Саламатов вынул из кармана прекрасный ручной компас и надел его на руку Нестерова, скрывая смущение, овладевшее им при этом поступке, может быть и свойственном, как ему казалось, юноше, но странном для пожилого и несентиментального человека. Нестеров улыбнулся, и секретарь увидел, как от этой улыбки открылось, просветлело его лицо. Улыбаясь ответно, Саламатов поднял руку геолога, отчеркнул ногтем на стекле, под которым дрожала магнитная стрелка, угол от норд-веста через центр прямо на ост.
— Имей в виду, Сергей, это не маленький кусок. Ты можешь пройти до Ледовитого океана и обратно, добраться до Камчатки и снова вернуться — и не увидеть живой души. Так что будь осторожен в пути.
Нестеров с удивлением посмотрел на Саламатова и не нашел, что ответить. Он сделал вид, что проверяет лыжное крепление, а когда снова выпрямился, Саламатов уже отвернулся к шоферу.
Сергей приладил заплечный мешок, переступил с ноги на ногу на лыжах. Все в порядке. Груз не тяжел, крепление прочное. Есть запасные ремни на случай аварии. Топорик в чехле кажется почти невесомым. Ружье на широком ремне не режет плеча. Хорошо, что он послушался Саламатова и сделал настоящие охотничьи ремни, во всю ширину плеча; а плечи у него — дай бог всякому, будто специально приспособлены для тяжелой ноши. Если бы не контузия и не раны, думал ли бы он о тяжести предстоящего пути? Пускай же этот путь будет легок! Вперед!

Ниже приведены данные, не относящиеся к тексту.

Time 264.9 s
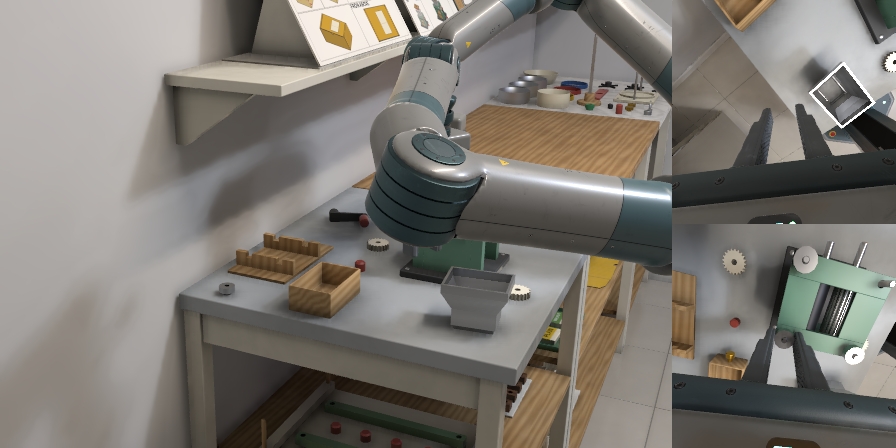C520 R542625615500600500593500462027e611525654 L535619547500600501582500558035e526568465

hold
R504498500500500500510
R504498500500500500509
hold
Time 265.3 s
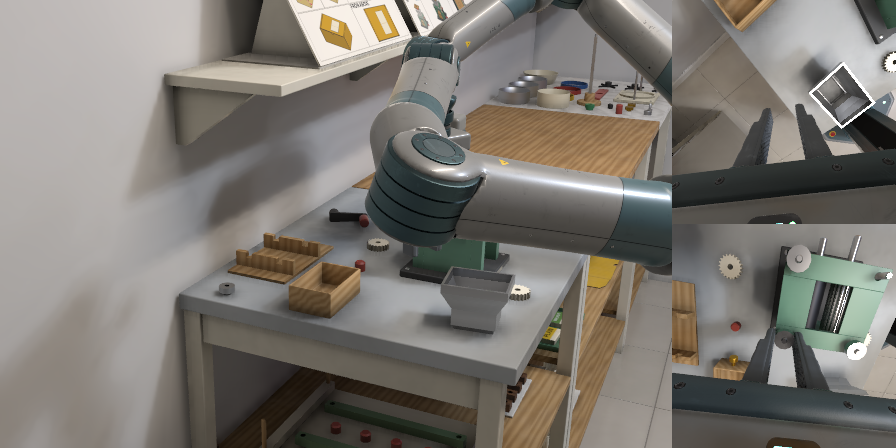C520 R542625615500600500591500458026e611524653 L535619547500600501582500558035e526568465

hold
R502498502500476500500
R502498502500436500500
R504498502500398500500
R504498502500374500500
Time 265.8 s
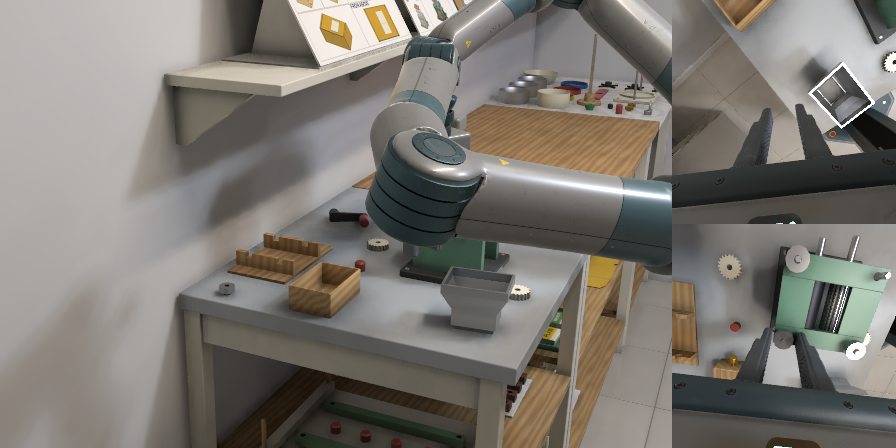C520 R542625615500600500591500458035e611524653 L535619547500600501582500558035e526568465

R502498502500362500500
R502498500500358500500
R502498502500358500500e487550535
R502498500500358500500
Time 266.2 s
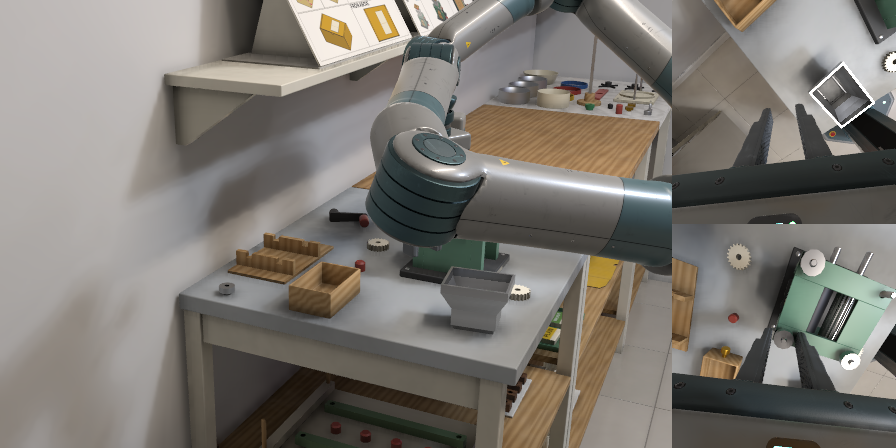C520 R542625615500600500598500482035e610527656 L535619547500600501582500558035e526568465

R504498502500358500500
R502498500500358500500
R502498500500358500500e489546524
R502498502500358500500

Саламатов придирчиво оглядел его снаряжение. Все оказалось как надо. Он сказал:
— Тимох кочует сейчас на Колчиме. Я звонил в верховья, чтобы ему сообщили о твоем выходе. Он приведет своих людей на Ним. Если что потребуется срочно, пошли его, он на ногу легок, в два дня пробежит то, что другому и в неделю не одолеть. Обоз я завтра обязательно отправлю, а когда пришлют рентгеновский аппарат, отправлю второй — с подкреплением. Так что отрываться, как в прошлый раз, я тебе не дам…

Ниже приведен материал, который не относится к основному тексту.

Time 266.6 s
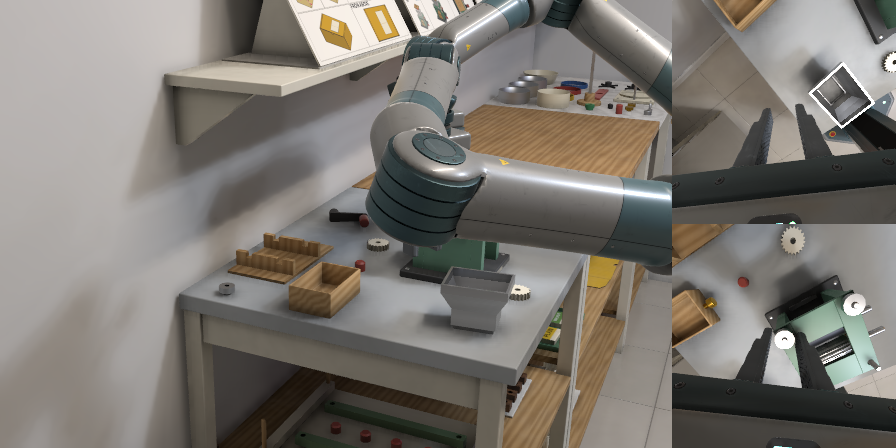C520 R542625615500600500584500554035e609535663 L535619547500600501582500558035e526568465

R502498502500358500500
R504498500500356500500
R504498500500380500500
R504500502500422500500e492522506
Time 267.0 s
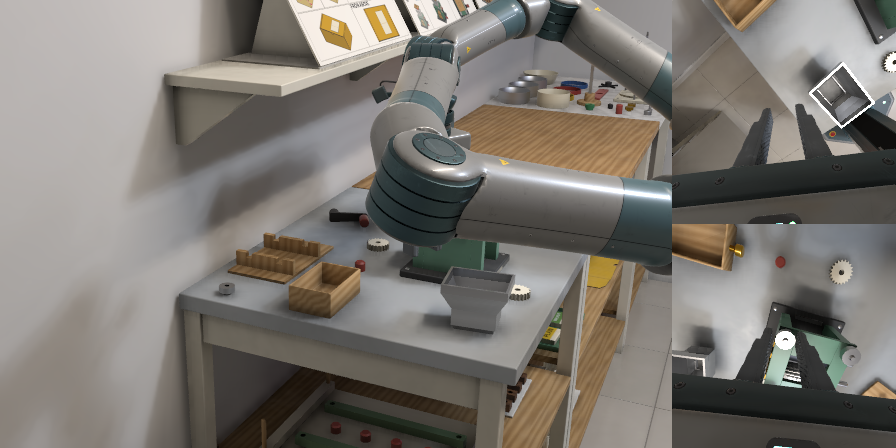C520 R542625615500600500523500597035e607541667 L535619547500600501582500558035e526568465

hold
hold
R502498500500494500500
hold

— А если аппарат не пришлют? — усмехнулся Нестеров.
— Побоятся! — сердито сказал Саламатов. — Пусть Палехов говорит что хочет, алмазы у нас будут.
— Будут, — тихо ответил Нестеров.
— Ну ладно. Не волнуйся. Берегись весеннего обмораживания. Смотри, ты обещал Варваре Михайловне вернуться благополучно.
Сергей протянул руку. Саламатов шагнул к нему, обнял и поцеловал.
Нестеров взобрался на ледяной вал и бросил прощальный взгляд на рудник, где кончался обжитой мир. Если сбудется задуманное, дорога сорвется с этого вала вперед, через пади и ущелья, мимо Красных гор, по берегам лесных рек, вступит в верховья Нима, достигнет долины — и там будет город!
Он помахал рукой на прощанье и скатился с вала. Снег заскрипел под лыжами. Заледеневшие гребешки наста треснули и рассыпались, пылая под солнцем подобно самоцветам — этим каменным светлякам, хранящим в своей глубине остуженный пламень земли. И сразу упала синяя тень леса. Она охватила путника знойным холодом, от которого тревожно не только телу, но и душе.
Позади лежала лыжня, отливая фиолетовым цветом. На одном конце ее еще стояли Саламатов и шофер. Лыжня все удлинялась, чтобы достичь где-то впереди пристанища для человека, вышедшего в дальний путь.